The problem is, as mad or as evil as many might reasonably believe Bashir to be, he was actually released from prison in 2006 for his role in the Bali bombing, and also that of Jakarta’s Marriott Hotel and the Australian Embassy. He was released after serving less than two years, and was later cleared of the conviction.

Bashir’s role in the Bali bombing was as ‘godfather’ (in the mafia sense) to the process, but he did not plan it – although he approved of such attacks – and is believed to have not known about it in other than the most sketchy details. This conviction was subsequently overturned on appeal in 2006.

What Bashir is now being released from prison for, in acknowledgment of his personal frailty at 81 years of age, is his role in the organization and actions off the post-Jema’ah Islamiya group Jama’ah Ansharut Tauhid (JAT). JAT was formed in 2008 out of the ‘bombing faction’ of JI, after a heavy police and military crackdown on the organization in which numerous members were killed and others jailed.

Many surviving JI members eschewed bombings and other forms of violence as primarily hurting Indonesian Muslims, and because they thought the method counter-productive to their goal of creating an Islamic caliphate in the archipelago. The surviving ‘bombing faction’, however, drew in new recruits and established a new training base in the jungles of Aceh, hoping the heavily observant Muslim province would provide them with cover.

In fact, their presence was reported to former Free Aceh Movement guerrilla officer and then elected provincial governor, Irwandi Yusuf, who helped organize the raid on the JAT training camp. Bashir was subsequently convicted of helping organize numerous JAT attacks and sentenced to 15 years imprisonment. It from those charges that he is now being released.

Two questions therefore arise: why is Morrison calling for Indonesian government ‘respect’ on this matter, and why is Bashir being released early in any case? The answer to the first question is that, assuming the prime minister is not so abysmally advised that he does not know the difference, he is still obliged to pander to generally poorly informed public sentiment given the race to the Australian elections has, in effect, started.

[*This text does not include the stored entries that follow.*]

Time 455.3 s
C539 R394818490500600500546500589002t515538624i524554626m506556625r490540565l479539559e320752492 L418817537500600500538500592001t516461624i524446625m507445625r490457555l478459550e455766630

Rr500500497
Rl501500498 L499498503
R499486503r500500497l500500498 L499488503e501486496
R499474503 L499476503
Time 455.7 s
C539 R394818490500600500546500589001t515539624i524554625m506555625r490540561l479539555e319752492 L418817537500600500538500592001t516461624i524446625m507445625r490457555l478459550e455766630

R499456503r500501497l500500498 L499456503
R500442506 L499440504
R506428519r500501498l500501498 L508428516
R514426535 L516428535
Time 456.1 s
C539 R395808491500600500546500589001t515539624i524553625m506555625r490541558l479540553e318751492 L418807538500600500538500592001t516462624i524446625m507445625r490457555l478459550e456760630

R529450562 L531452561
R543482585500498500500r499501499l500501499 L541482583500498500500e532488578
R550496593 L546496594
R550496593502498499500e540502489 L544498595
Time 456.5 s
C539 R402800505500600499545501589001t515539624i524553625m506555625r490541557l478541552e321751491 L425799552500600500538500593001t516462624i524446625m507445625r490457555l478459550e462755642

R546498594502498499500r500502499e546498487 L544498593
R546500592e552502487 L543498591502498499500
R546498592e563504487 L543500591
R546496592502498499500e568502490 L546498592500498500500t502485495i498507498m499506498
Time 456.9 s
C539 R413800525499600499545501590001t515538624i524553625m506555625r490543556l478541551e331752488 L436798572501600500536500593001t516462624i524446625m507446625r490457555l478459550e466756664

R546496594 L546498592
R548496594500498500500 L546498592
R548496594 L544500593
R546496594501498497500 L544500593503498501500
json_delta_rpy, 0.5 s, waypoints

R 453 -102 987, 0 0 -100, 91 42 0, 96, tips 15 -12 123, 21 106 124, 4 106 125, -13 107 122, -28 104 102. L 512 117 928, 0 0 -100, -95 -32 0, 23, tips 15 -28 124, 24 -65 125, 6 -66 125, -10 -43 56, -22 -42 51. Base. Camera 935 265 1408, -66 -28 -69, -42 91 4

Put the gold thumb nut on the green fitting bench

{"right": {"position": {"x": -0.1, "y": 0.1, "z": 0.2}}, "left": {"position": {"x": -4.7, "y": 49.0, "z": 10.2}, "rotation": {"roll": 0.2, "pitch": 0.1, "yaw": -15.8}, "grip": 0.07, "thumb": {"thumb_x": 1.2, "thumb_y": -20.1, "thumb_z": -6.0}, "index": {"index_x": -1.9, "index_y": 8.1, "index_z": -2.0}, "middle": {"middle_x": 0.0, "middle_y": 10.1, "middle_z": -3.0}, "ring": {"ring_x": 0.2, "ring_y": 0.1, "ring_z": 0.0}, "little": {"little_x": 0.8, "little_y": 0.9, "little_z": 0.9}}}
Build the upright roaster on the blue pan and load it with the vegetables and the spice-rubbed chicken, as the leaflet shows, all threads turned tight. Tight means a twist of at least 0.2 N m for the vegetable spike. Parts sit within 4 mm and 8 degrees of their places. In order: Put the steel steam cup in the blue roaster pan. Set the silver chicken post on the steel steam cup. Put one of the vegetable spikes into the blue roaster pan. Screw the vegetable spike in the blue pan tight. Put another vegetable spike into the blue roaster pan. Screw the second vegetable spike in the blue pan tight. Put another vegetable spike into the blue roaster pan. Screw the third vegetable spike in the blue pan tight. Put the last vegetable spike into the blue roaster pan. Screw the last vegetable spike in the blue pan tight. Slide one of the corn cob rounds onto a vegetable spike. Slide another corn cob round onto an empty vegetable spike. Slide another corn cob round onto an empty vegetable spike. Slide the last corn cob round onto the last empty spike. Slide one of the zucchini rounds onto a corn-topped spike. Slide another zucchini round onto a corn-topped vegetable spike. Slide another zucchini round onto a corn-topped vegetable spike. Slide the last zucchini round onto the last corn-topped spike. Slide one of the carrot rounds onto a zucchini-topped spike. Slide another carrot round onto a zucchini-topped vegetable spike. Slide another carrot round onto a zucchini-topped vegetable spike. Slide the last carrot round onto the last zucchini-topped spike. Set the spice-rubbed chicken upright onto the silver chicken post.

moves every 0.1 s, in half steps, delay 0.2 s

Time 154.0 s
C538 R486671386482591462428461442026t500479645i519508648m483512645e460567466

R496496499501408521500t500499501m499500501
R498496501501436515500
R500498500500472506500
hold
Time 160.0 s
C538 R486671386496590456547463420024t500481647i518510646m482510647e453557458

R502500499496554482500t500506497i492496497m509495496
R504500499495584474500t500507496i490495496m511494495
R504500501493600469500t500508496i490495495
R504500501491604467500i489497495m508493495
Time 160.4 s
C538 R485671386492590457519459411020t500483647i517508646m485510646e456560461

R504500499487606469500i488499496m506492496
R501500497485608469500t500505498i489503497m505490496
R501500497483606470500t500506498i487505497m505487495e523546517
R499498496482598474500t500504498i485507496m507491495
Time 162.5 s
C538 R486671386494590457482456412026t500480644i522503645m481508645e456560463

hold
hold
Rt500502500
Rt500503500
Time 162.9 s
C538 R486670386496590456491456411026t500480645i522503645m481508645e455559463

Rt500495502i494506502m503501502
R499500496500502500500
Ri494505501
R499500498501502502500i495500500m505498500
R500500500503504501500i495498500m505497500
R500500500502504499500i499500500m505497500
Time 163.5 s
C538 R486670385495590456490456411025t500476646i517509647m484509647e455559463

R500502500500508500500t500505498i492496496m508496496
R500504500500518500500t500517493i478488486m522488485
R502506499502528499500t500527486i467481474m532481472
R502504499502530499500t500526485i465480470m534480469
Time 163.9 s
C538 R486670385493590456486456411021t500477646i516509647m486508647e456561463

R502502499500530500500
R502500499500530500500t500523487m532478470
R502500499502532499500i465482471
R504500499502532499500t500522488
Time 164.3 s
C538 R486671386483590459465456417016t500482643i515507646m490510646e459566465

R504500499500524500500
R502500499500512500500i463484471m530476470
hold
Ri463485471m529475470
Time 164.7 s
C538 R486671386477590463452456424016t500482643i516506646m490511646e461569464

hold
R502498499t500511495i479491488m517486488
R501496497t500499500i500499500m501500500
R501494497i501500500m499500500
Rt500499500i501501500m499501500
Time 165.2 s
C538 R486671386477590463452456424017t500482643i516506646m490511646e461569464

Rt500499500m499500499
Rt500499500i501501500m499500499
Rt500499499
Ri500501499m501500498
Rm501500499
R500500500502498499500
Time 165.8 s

The second question has a not dissimilar answer. President Jokowi goes to the presidential elections in April and, while currently favored to win against his opponent, ‘hard man’ Prabowo Subianto, the race will be tight, not least because Jokowi has been a lack-lustre president.

Islamism in Indonesia is on the rise, and Jokowi’s running mate for the Jakarta 2014 governorship, ethnic Chinese Basuki Tjahaja ‘Ahok’ Purnama, was pushed from office in 2017 on the back of an Islamist-inspired campaign, from which he was eventually charged with blasphemy. That campaign against Ahok was supported by Prabowo, and Jokowi was at pains from 2017 on to distance himself from Ahok and to shore up his own Islamic credentials.

Indeed, for a politician modelled as a moderate and a reformer, Jokowi’s running mate for the April presidential elections is deeply conservative Muslim cleric Ma’ruf Amin. Among other things, Amin testified against Ahok in his ‘blasphemy’ trial, for which Ahok was convicted and jailed.

Jokowi came to the presidency on a wave of populist but somewhat ephemeral support. His lead in the last campaign fell by over 40 per cent and he won wit 53%, then also against Prabowo. This time Jokowi is pulling out as many populist stops as he can find.

Releasing an old Muslim preacher from prison – despite his history over overseeing horrendous crimes – is but the most recent. In this calculous, apart from its irrelevance to the reason why Bashir was in jail this time, ‘respect’ for Australia just doesn’t count.